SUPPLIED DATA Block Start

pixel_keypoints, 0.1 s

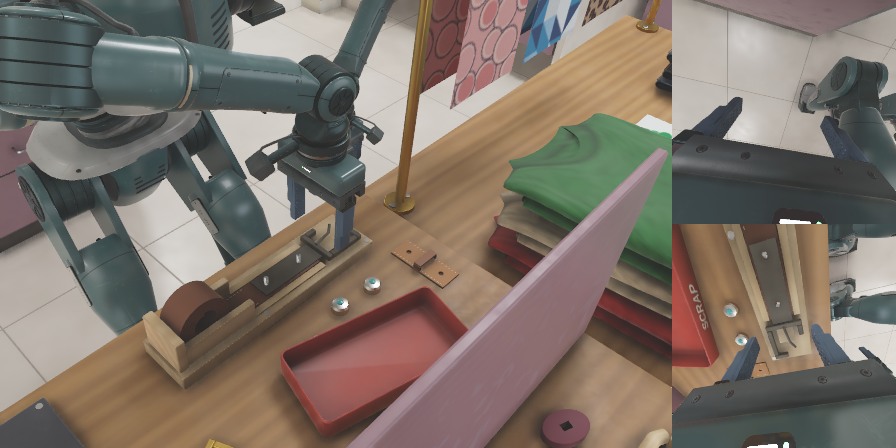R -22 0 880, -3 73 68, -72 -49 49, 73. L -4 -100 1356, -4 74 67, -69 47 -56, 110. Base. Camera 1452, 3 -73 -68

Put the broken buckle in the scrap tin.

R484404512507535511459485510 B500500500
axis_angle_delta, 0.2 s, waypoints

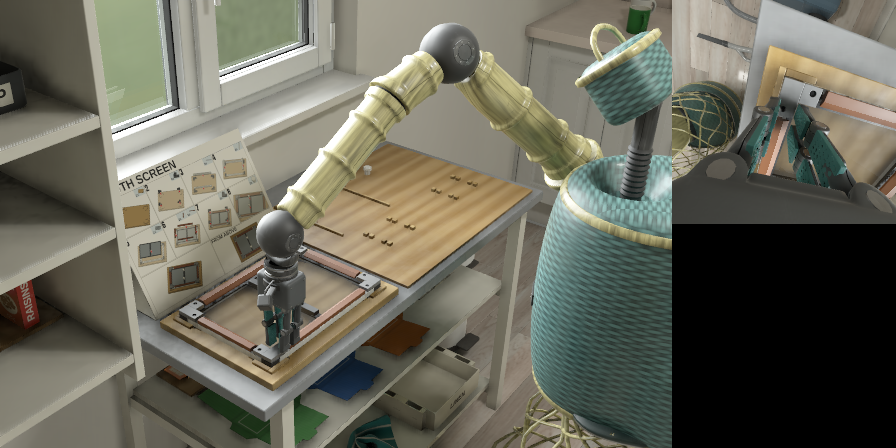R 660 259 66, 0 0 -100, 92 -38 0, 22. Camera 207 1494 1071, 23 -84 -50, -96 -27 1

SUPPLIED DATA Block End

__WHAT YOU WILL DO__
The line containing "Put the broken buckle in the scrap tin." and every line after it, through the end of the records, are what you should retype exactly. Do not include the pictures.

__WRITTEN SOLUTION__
Put the broken buckle in the scrap tin.

R484404512507535511459485510 B500500500
axis_angle_delta, 0.2 s, waypoints

R 660 259 66, 0 0 -100, 92 -38 0, 22. Camera 207 1494 1071, 23 -84 -50, -96 -27 1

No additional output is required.